Otros derechos examinados en la jurisprudencia de la Corte y en la obra de las profesoras francesa y española: derecho a la nacionalidad, derechos de participación política y "derechos que posibilitan el ejercicio de los demás derechos, los <<derechos a los derechos>>", como los denominan nuestras tratadistas (p. 81). En este campo hay reflexiones y avances apreciables: vinculación (tema sujeto a debate) entre los artículos 8o. (garantías judiciales) y 25 (protección judicial de derechos fundamentales), restricción material y personal de la jurisdicción castrense, derecho a la verdad, materia en la que "la Corte de San José ha sido pionera"; aquí "trata de dar respuesta a un pasado difícil de afrontar y que en otros muchos lugares del mundo no ha dado lugar a pronunciamiento judicial alguno" (p. 87). Al sostener que este derecho abarca el conocimiento de toda la verdad", la Corte Interamericana "se convierte, una vez más, en abanderada de la justicia en el continente americano, creando una jurisprudencia fascinante e innovadora" (p. 90).

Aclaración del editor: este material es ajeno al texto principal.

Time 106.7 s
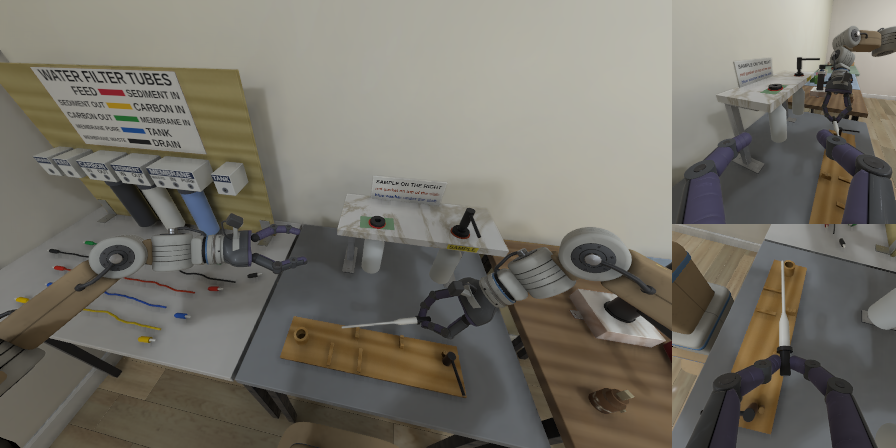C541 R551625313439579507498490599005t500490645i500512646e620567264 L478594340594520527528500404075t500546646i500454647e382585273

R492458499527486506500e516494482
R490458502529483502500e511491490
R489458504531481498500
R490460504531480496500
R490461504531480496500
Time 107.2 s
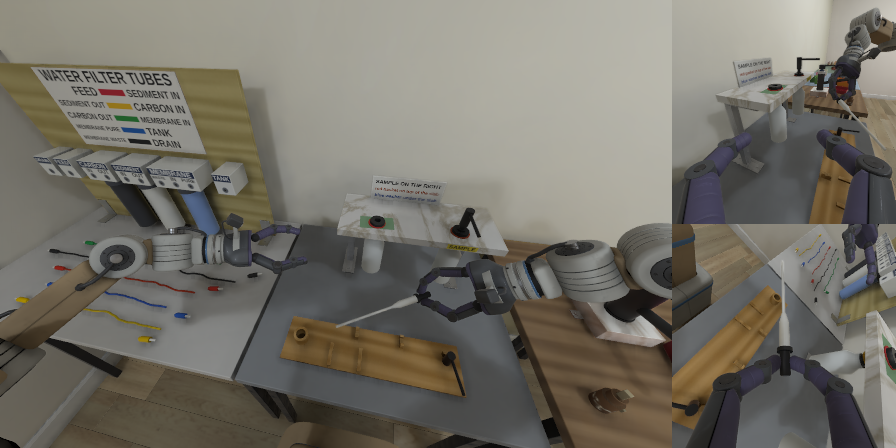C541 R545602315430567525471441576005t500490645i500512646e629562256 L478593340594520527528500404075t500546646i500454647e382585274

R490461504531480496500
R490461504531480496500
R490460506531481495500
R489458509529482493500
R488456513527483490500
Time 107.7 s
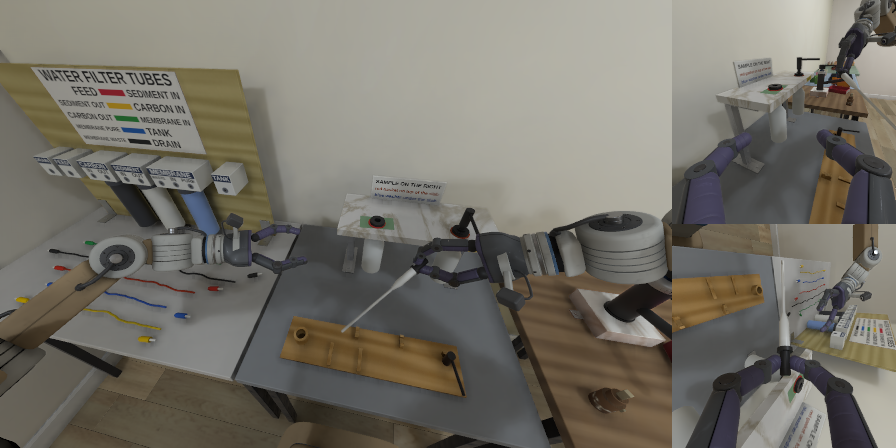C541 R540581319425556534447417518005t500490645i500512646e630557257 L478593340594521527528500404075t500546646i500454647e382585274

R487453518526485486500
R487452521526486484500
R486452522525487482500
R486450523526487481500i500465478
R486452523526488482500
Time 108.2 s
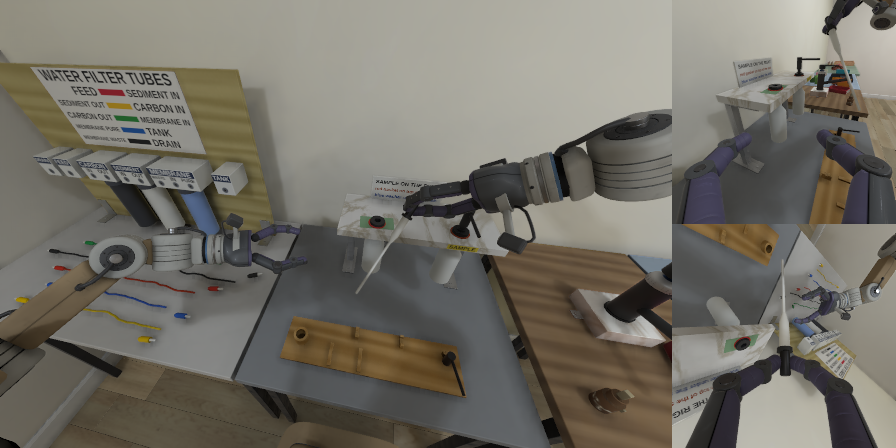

Cuando examinan la composición histórica de la Corte Interamericana, a partir de su establecimiento en 1979, las autoras mencionan un tema que captó la opinión consultiva OC–20/2009, solicitada por el gobierno de Argentina y emitida después de la preparación y edición del libro que ahora comento: los jueces ad–hoc. ¿Es pertinente —conforme a la Convención Americana— la presencia de jueces ad–hoc en el conocimiento de contiendas desencadenadas por una denuncia individual, no por una demanda estatal (casos interestatales)? ¿Lo es la intervención (en el desempeño de la competencia contenciosa) de jueces que tienen la nacionalidad del Estado demandado?

La Corte Interamericana ha respondido negativamente a ambas interrogantes. Para ello proporciona sólidos argumentos, que acojo y analizo en un extenso voto particular concurrente, el último que emití en mi desempeño como miembro de la Corte. Estimo que en este punto —relativo a una reflexión del tribunal sobre sí mismo: su propia composición, para bien de la justicia— también hay un buen paso adelante.

Dejo aquí el comentario sobre la obra de las profesoras Laurence Burgorgue–Larsen y Amaya Úbeda de Torres, que merecería muchas páginas más, impracticables en una nota bibliográfica. Contribuye significativamente al adecuado conocimiento de la jurisdicción interamericana —señalando, como dije, el claroscuro que existe en el desarrollo de una jurisprudencia en formación, relativamente joven—, pero también, y sobre todo, al afianzamiento de un indispensable sistema supranacional de protección de los derechos humanos, que remueva escollos y promueva progresos en el ámbito de los países americanos.